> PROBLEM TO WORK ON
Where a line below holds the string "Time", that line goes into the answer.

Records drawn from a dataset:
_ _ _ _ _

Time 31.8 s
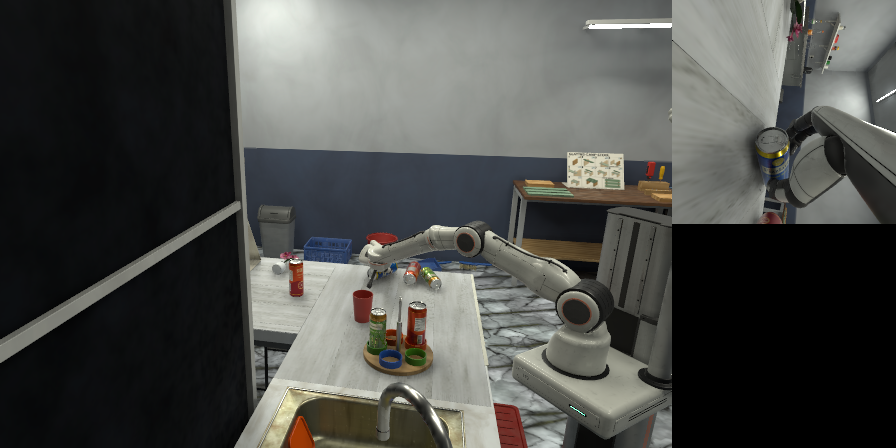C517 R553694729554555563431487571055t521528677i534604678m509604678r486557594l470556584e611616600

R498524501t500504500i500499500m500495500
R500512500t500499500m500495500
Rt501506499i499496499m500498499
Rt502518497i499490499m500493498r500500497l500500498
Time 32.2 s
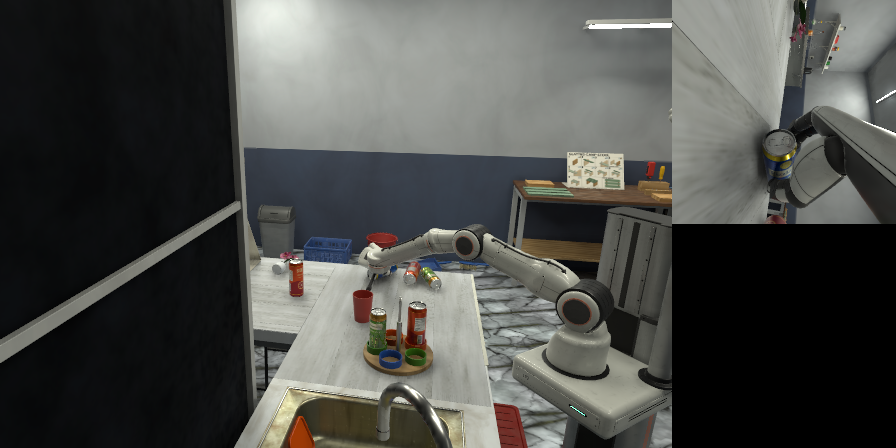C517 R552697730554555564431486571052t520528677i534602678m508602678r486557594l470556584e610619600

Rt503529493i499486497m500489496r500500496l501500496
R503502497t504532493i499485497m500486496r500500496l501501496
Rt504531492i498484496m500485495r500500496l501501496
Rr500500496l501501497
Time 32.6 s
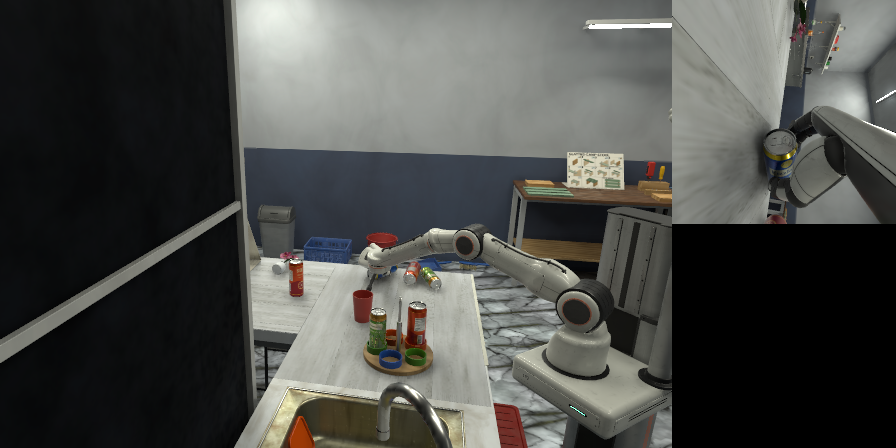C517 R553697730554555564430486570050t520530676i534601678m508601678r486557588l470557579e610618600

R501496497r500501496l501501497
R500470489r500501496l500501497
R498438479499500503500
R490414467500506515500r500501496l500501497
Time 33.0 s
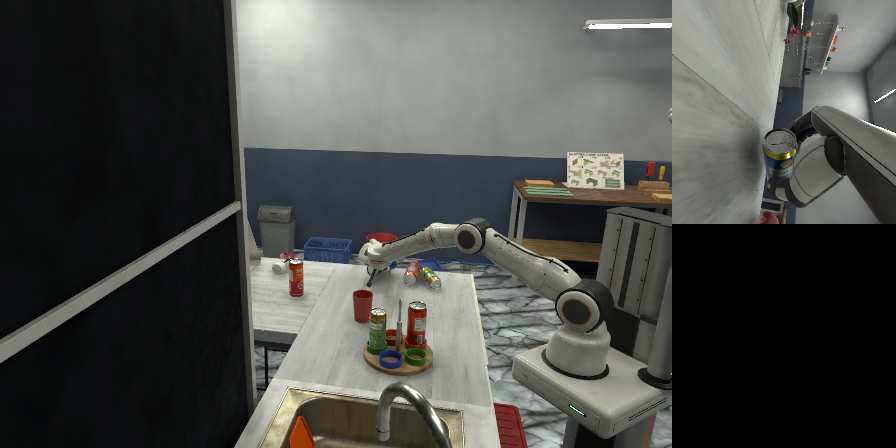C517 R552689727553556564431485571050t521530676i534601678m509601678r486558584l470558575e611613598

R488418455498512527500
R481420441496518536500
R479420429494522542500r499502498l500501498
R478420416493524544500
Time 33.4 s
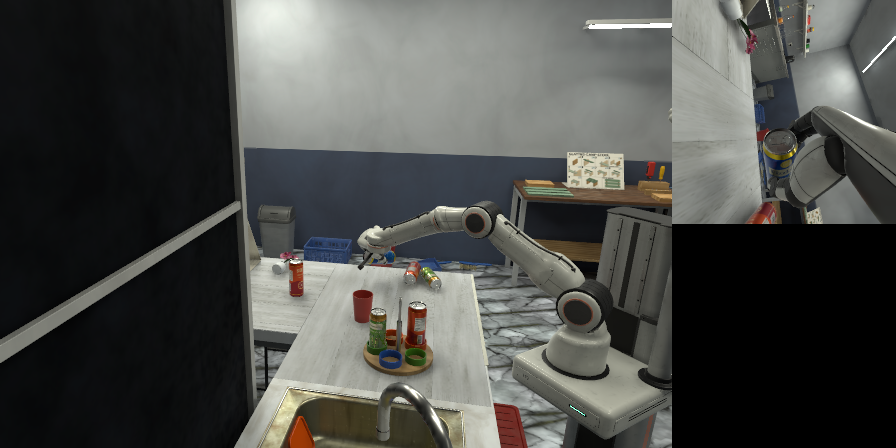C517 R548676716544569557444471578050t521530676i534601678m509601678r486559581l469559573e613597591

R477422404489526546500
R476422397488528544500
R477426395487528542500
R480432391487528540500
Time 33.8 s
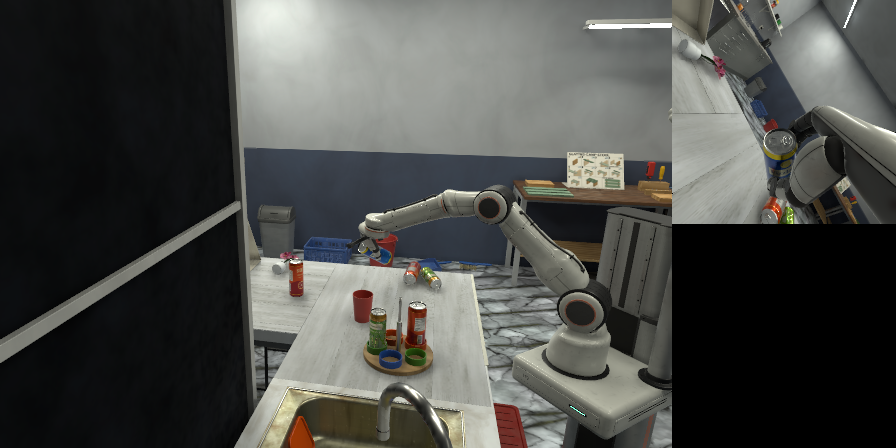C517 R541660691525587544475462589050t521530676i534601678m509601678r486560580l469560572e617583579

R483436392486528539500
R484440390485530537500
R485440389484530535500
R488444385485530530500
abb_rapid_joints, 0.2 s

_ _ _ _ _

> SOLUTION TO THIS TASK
Time 31.8 s
Time 32.2 s
Time 32.6 s
Time 33.0 s
Time 33.4 s
Time 33.8 s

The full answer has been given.